IN VITRO ANTI-SICKLING ACTIVITY OF BETULINIC ACID, OLEANOLIC ACID AND THEIR DERIVATIVES

THIS invention relates to the treatment of sickle-cell disease (SCD). Sickle cell disease is also called sickle-cell anaemia or drepanocytosis. Sickle cell disease is a life-long blood disorder characterised by red blood cells (erythrocytes) that assume an abnormal, rigid, sickle shape as shown in FIG. 1¹. Sickling decreases the flexibility of the cell and results in a risk of various complications. The root cause of SCD is a single β-globin gene mutation coding for the sickle β-hemoglobin chain. Sickle haemoglobin tetramers polymerise when deoxygenated and consequently damage the sickle erythrocyte².

The consequences of this defect are haemolytic anaemia and tissue damage brought about by the blockage of blood vessels by the sickled cells². The complications can be severe and include retarded growth, periodic attacks of pain and progressive organ dysfunction leading in most cases to a much reduced life expectancy.

Sickle cell anaemia (SCA) is currently treated with chemical agents which interfere with the mechanism and/or kinetics of the sickling process. Most of these drugs, unfortunately, have not shown promising success in terms of clinical use. Therefore, there is a need for more definite and effective treatments for the disease. Most of the currently used anti-sickling agents were developed during the 70s and 80s^3,4,5. Some examples of drugs in clinical use as anti-sickling agents include 5-azacytidine (1), cytosine arabinoside (2), hydroxyurea (3), phenylalanine (4), vanillin (5), 2,2-dimethylchroman-6-yl alkanoic acids (6), and N-acetylcysteine (7), amongst others². Herbal extracts have also been used in African traditional medicine for the symptomatic treatment of SCA⁶.

The Applicant has found that triterpenoids from the plant species Melaleuca bracteata and the plant species Syzygium aromaticum have anti-sickling activity. In particular, the applicant has found that the triterpenoids betulinic acid (8), maslinic acid (10), oleanolic acid (9) and esters thereof have anti-sickling activity.

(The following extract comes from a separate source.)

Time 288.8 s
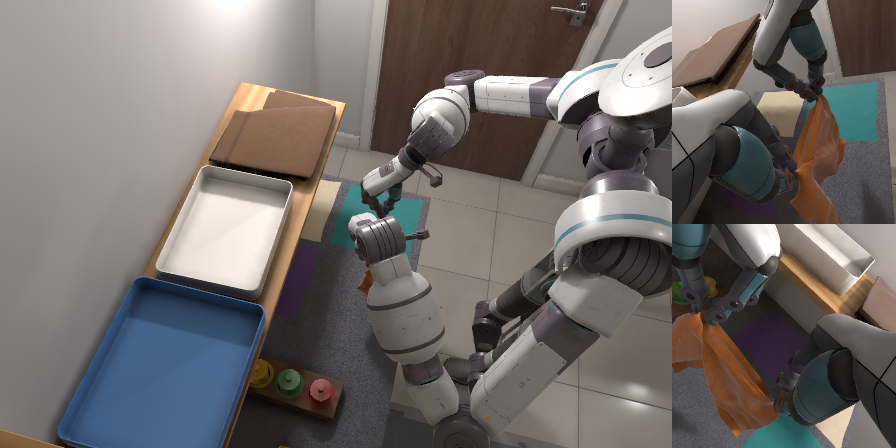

Betulinic acid (8) was isolated from Melaleuca bracteata ‘Revolution Gold’ leaf extract in good yield (1.7%)⁸and oleanolic acid (9) and maslinic acid (10) were isolated in good to moderate yields from cloves of Syzygium aromaticum. The acetate of betulinic acid (11) was prepared from the corresponding acid in excellent yield. Betulinic acid (BA)(8) is a natural product with a range of biological activities. These include anticancer⁹, anti-HIV¹⁰, anti-bacterial¹¹, and anti-malarial¹²amongst others¹³. In many cases, derivatives of BA (8) have shown more potent bioactivityl³. Similarly, oleanolic acid (OA)(9) occurs naturally in many plants¹⁴and has biological, pharmacological and medicinal activities¹⁴. Maslinic acid (MA)(10) occurs naturally in some plants and has been found to have anticancer and anti-diabetic properties¹⁵.

According to a first aspect of the invention, there is provided a triterpenoid compound selected from betulinic acid (8), maslinic acid (10), oleanolic acid (9), esters thereof and mixtures of any two or more thereof for the treatment of sickle-cell anaemia.

According to a second aspect of the invention, there is provided a dosage form for the treatment of sickle-cell anaemia, the dosage form including a triterpenoid compound selected from betulinic acid (8), maslinic acid (10), oleanolic acid (9), esters thereof and mixtures of any two or more thereof.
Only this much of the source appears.